The NAHCo MD stressed that the devaluation of Naira is capable of spiraling inflation, unless the Federal Government puts measures in place to reduce the high cost of prices of goods in the country.

“Implicitly, Naira has been devalued to between 30 to 40 per cent and this will necessarily cause inflation if government does not put in place deliberate measures to mitigate an upsurge in price across industry.

“We expect inflation to rise up to 10 per cent or more soon. Furthermore, the cost of fund have also significantly risen with bank interest rates now up to about 26 per cent,” Bielderman added.

This, he said, will lead to massive job losses in the private sector and that in the aviation sector, the domestic airlines would be worst hit because of current ticket prices are not responsive to current realities.

“This is due to unhealthy price wars and pursuit of market dominance at the domestic side of airline business. Domestic air tickets are still significantly low despite increase in airport charges and taxes.

“These domestic carriers still maintain their aircraft in dollars and aviation fuel has not significantly been reduced, if at all,” he stressed.

Meanwhile, Nigeria’s foreign reserves continued its steady decline, shedding $2.8 billion or 8 per cent in February, closing at $31.461 billion, according to data available on the CBN website on Monday.

At the end of January, the nation’s foreign reserves level stood at $34.28 billion, representing average daily fall of $140 during the period.

On February 19, 2015, the reserves had whittled down by $1.6 billion during the first two weeks of the month, falling to $33.181 billion on February 12.

The unrestrained downward movement of the country’s reserves has remained a major cause for concern in recent times.

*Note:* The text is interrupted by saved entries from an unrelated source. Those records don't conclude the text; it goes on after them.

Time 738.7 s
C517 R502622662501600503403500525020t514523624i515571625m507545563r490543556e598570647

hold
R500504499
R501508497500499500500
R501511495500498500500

The CBN Governor, Godwin Emefiele, said the bank had spent a huge chunk of the external reserves in defending the Naira from falling, adding that the best thing to do was to devalue it.

According to him, “the CBN took the decision that it would be sub-optimal to continue to heavily deplete the country’s reserves in defending the naira. This decision was appropriate because neither the Central Bank nor the Federal Government is in control of the major factors causing the depreciation of the nation’s currency.”